Local attorney Travis McConnell later inquired if Juneteenth is included in the 2022 county holidays. Puckett said the new federal holiday is not among the approved holidays. She explained that the holidays approved by commissioners are not a complete, all-inclusive list of federal holidays but rather some of the main ones the county has observed historically. She added that each county employee has two floating holidays that may be used at their discretion.

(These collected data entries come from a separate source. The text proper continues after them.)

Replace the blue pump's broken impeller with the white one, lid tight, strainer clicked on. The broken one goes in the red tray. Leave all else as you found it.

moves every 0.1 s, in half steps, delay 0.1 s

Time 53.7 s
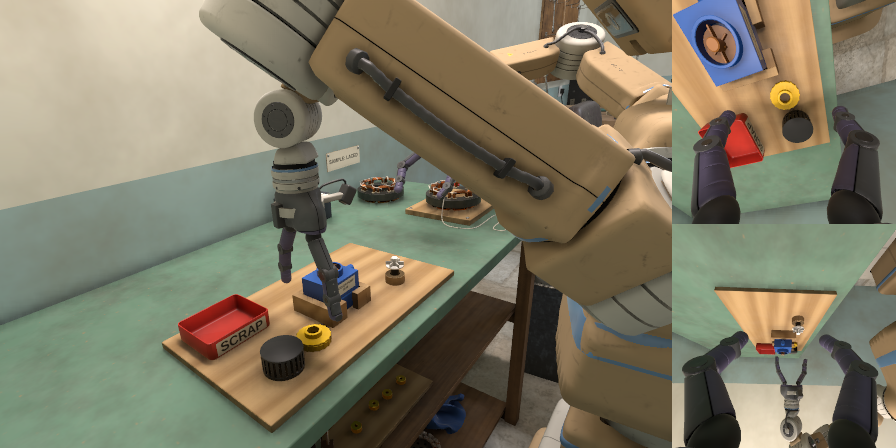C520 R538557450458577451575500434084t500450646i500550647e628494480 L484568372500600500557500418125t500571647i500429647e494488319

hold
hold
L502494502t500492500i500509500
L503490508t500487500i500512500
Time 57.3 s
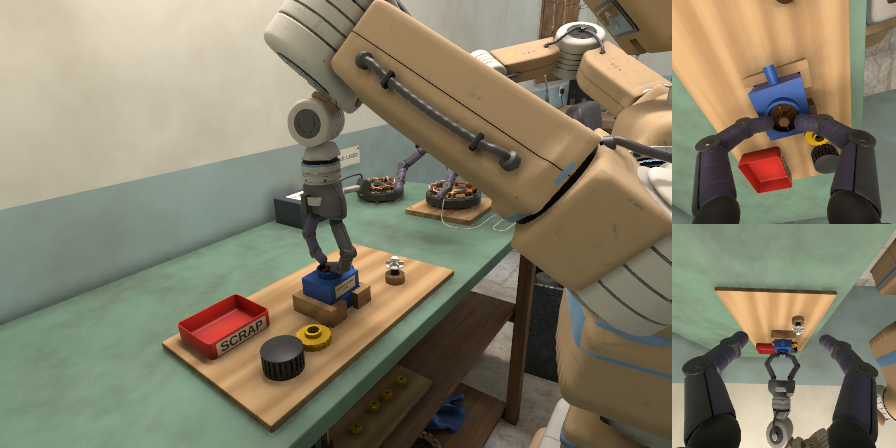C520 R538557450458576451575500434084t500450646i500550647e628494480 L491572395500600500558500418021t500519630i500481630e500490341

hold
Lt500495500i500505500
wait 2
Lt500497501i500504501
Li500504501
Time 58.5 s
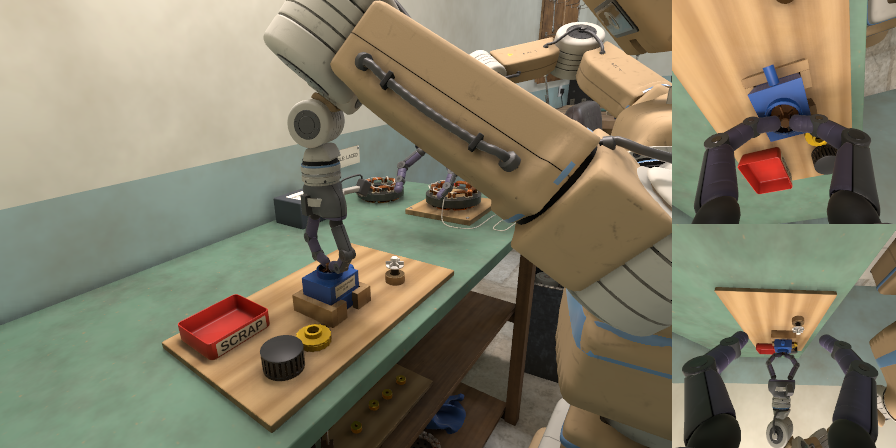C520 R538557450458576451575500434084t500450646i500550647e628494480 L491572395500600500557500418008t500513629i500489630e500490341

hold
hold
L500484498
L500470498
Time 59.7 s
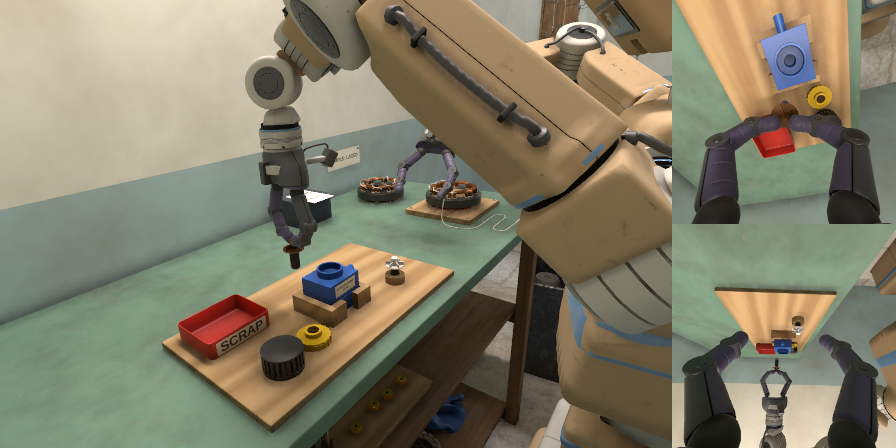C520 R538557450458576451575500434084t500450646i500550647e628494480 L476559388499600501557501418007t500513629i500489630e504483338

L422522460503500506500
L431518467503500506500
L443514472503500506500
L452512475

Commissioners also approved an electronic meetings policy resolution. County Attorney Ed Ormsby said Indiana law provides that 50 percent of meetings can be missed in person and can instead be done virtually; however, commissioners previously expressed concern over that figure and instead agreed to a 35 percent limit.
In other matters:
- Warsaw resident Joe Harris was honored as Veteran of the Month.
- Emergency Management Agency Director Ed Rock was given approval to apply for a $15,000 hazardous materials training grant.
- County Administrator Marsha McSherry was given the OK to proceed with applying for an Indiana Healthy Workplaces grant.
- McSherry also received approval to seek out a request for proposal regarding configuration of the county justice building parking lot.
- The next regular commissioners’ meeting will be 9 a.m. July 20.